Imagining Early Modern Histories

Imagining Early Modern Histories

Author: Elizabeth Ketner

Publisher: Routledge

Published: 2016-07-15

Total Pages: 279

ISBN-13: 1134803974

DOWNLOAD EBOOK

Interpreting textual mediations of history in early modernity, this volume adds nuance to our understanding of the contributions fiction and fictionalizing make to the shape and texture of versions of and debates about history during that period. Geographically, the scope of the essays extends beyond Europe and England to include Asia and Africa. Contributors take a number of different approaches to understand the relationship between history, fiction, and broader themes in early modern culture. They analyze the ways fiction writers use historical sources, fictional texts translate ideas about the past into a vernacular accessible to broad audiences, fictional depictions and interpretations shape historical action, and the ways in which nonfictional texts and accounts were given fictional histories of their own, intentionally or not, through transmission and interpretation. By combining the already contested idea of fiction with performance, action, and ideas/ideology, this collection provides a more thorough consideration of fictional histories in the early modern period. It also covers more than two centuries of primary material, providing a longer perspective on the changing and complex role of history in forming early modern national, gendered, and cultural identities.


After the Flood

After the Flood

Author: Lydia Barnett

Publisher: Johns Hopkins University Press

Published: 2019-07-02

Total Pages: 265

ISBN-13: 1421429519

DOWNLOAD EBOOK

After the Flood illuminates the hidden role and complicated legacy of religion in the emergence of a global environmental consciousness.

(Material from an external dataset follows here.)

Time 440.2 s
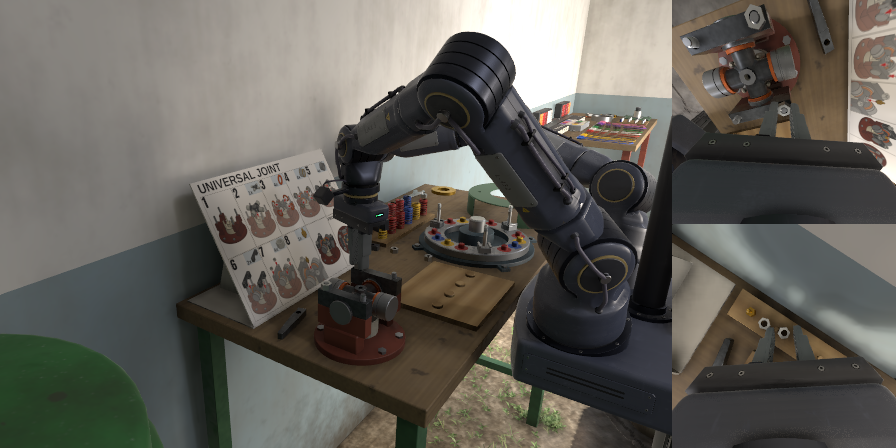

Communities in Early Modern England

Communities in Early Modern England

Author: Alexandra Shepard

Publisher: Manchester University Press

Published: 2000

Total Pages: 292

ISBN-13: 9780719054778

DOWNLOAD EBOOK

How were cultural, political, and social identities formed in the early modern period? How were they maintained? What happened when they were contested? What meanings did “community” have? This path-breaking book looks at how individuals were bound into communities by religious, professional, and social networks; the importance of place--ranging from the Parish to communities of crime; and the value of rhetoric in generating community--from the King’s English to the use of “public” as a rhetorical community. The essays offer an original, comparative, and thematic approach to the many ways in which people utilized communication, space, and symbols to constitute communities in early modern England.


'Grossly Material Things'

'Grossly Material Things'

Author: Helen Smith

Publisher: Oxford University Press

Published: 2012-05-03

Total Pages: 271

ISBN-13: 0199651582

DOWNLOAD EBOOK

Virginia Woolf described fictions as 'grossly material things', rooted in their physical and economic contexts. This book takes Woolf's hint as its starting point, asking who made the books of the English Renaissance. It recovering the ways in which women participated as co-authors, editors, translators, patrons, printers, booksellers, and readers.


Imagining Sex

Imagining Sex

Author: Sarah Toulalan

Publisher: Oxford University Press, USA

Published: 2007-09-06

Total Pages: 334

ISBN-13: 0199209146

DOWNLOAD EBOOK

'Imagining Sex' examines a variety of material from 17th century England to argue that, unlike today, pornography was not a discrete genre, nor was it usually subject to suppression. The book explores contemporary thinking on these issues and wider cultural concerns.